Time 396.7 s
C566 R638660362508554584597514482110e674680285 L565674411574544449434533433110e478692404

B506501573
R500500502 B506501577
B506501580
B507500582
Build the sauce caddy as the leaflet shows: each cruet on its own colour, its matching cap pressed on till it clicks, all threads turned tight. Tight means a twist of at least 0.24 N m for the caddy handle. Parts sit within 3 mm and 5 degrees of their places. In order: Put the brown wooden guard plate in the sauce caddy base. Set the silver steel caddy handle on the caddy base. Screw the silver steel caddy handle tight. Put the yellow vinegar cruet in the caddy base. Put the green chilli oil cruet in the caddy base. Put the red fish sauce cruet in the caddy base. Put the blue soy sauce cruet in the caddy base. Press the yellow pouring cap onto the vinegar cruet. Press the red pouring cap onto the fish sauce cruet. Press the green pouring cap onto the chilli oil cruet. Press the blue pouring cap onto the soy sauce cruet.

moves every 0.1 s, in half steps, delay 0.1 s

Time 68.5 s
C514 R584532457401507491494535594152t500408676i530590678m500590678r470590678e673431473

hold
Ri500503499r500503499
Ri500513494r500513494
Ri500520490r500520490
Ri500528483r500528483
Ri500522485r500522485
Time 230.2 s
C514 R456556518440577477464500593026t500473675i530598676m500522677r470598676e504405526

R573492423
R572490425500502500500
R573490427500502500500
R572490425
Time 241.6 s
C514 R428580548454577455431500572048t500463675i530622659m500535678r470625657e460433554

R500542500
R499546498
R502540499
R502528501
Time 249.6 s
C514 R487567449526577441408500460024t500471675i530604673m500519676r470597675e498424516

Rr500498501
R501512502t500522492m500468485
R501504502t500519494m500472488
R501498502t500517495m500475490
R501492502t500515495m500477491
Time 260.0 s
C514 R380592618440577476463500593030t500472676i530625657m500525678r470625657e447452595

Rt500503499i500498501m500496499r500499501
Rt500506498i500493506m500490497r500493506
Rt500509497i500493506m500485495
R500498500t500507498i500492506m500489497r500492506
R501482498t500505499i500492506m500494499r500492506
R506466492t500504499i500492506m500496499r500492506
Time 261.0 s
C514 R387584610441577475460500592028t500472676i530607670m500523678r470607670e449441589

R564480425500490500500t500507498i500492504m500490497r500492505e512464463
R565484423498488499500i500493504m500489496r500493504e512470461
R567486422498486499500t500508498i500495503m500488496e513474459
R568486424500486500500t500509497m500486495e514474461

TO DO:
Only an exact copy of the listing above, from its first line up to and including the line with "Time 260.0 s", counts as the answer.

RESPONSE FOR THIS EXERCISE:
Time 396.7 s
C566 R638660362508554584597514482110e674680285 L565674411574544449434533433110e478692404

B506501573
R500500502 B506501577
B506501580
B507500582
Build the sauce caddy as the leaflet shows: each cruet on its own colour, its matching cap pressed on till it clicks, all threads turned tight. Tight means a twist of at least 0.24 N m for the caddy handle. Parts sit within 3 mm and 5 degrees of their places. In order: Put the brown wooden guard plate in the sauce caddy base. Set the silver steel caddy handle on the caddy base. Screw the silver steel caddy handle tight. Put the yellow vinegar cruet in the caddy base. Put the green chilli oil cruet in the caddy base. Put the red fish sauce cruet in the caddy base. Put the blue soy sauce cruet in the caddy base. Press the yellow pouring cap onto the vinegar cruet. Press the red pouring cap onto the fish sauce cruet. Press the green pouring cap onto the chilli oil cruet. Press the blue pouring cap onto the soy sauce cruet.

moves every 0.1 s, in half steps, delay 0.1 s

Time 68.5 s
C514 R584532457401507491494535594152t500408676i530590678m500590678r470590678e673431473

hold
Ri500503499r500503499
Ri500513494r500513494
Ri500520490r500520490
Ri500528483r500528483
Ri500522485r500522485
Time 230.2 s
C514 R456556518440577477464500593026t500473675i530598676m500522677r470598676e504405526

R573492423
R572490425500502500500
R573490427500502500500
R572490425
Time 241.6 s
C514 R428580548454577455431500572048t500463675i530622659m500535678r470625657e460433554

R500542500
R499546498
R502540499
R502528501
Time 249.6 s
C514 R487567449526577441408500460024t500471675i530604673m500519676r470597675e498424516

Rr500498501
R501512502t500522492m500468485
R501504502t500519494m500472488
R501498502t500517495m500475490
R501492502t500515495m500477491
Time 260.0 s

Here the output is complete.